Department of Mathematics, UCLA, Los Angeles, CA, 90095-1555, USA.
Department of Mathematics, CalState-Northridge, Northridge, CA, 91330-8313, USA.
Bull Math Biol. 2019 Jul;81(7):2783-2817. doi: 10.1007/s11538-019-00630-z. Epub 2019 Jun 14.
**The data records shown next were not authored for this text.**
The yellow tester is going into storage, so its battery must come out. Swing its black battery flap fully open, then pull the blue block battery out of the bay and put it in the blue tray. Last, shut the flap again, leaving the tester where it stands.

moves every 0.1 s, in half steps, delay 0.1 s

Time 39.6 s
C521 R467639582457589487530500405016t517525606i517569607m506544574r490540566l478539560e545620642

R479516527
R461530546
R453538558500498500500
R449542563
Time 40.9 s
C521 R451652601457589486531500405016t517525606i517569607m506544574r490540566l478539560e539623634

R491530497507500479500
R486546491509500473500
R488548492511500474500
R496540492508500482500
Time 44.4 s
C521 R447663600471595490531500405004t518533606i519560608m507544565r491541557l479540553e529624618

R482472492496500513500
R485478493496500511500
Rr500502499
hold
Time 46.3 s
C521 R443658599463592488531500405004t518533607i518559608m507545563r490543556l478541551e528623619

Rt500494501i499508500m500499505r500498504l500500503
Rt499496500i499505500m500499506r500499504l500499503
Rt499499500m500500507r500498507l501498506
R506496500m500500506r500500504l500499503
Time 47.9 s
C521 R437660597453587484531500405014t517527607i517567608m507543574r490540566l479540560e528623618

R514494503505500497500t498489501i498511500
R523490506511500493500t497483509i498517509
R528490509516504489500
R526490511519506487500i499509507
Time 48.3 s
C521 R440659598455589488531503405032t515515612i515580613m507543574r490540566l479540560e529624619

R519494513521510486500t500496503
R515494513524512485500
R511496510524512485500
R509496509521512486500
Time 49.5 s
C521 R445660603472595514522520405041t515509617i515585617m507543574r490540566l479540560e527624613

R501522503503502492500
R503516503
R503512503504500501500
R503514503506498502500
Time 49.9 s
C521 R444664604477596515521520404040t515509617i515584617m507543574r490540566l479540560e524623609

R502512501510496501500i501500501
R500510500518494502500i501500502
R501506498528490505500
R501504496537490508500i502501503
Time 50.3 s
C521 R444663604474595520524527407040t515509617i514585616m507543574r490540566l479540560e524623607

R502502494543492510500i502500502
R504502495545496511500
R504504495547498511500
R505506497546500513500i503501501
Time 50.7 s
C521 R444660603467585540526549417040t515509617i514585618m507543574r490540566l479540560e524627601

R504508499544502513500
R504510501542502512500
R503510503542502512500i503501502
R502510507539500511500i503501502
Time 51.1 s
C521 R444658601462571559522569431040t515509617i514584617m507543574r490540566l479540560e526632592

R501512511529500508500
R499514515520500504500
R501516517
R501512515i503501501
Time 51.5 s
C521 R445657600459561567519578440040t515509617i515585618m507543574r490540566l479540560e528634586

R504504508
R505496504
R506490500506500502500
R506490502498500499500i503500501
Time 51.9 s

The human adaptive immune response is known to weaken in advanced age, resulting in increased severity of pathogen-born illness, poor vaccine efficacy, and a higher prevalence of cancer in the elderly. Age-related erosion of the T cell compartment has been implicated as a likely cause, but the underlying mechanisms driving this immunosenescence have not been quantitatively modeled and systematically analyzed. T cell receptor diversity, or the extent of pathogen-derived antigen responsiveness of the T cell pool, is known to diminish with age, but inherent experimental difficulties preclude accurate analysis on the full organismal level. In this paper, we formulate a mechanistic mathematical model of T cell population dynamics on the immunoclonal subpopulation level, which provides quantitative estimates of diversity. We define different estimates for diversity that depend on the individual number of cells in a specific immunoclone. We show that diversity decreases with age primarily due to diminished thymic output of new T cells and the resulting overall loss of small immunoclones.
人体适应性免疫反应随着年龄的增长而减弱,导致病原体引起的疾病严重程度增加、疫苗效果不佳以及老年人癌症患病率上升。T 细胞群的衰老与年龄相关,这被认为是一个可能的原因,但导致这种免疫衰老的潜在机制尚未进行定量建模和系统分析。T 细胞受体多样性,即 T 细胞库对病原体衍生抗原的反应程度,随着年龄的增长而减少,但内在的实验困难排除了在全生物体水平上进行准确分析。在本文中,我们在免疫克隆亚群水平上构建了一个 T 细胞群体动力学的机制数学模型,该模型提供了多样性的定量估计。我们定义了不同的多样性估计值,这些估计值取决于特定免疫克隆中细胞的个体数量。我们表明,多样性随年龄的增长而减少,主要是由于新 T 细胞的胸腺输出减少以及由此导致的小免疫克隆的总体损失。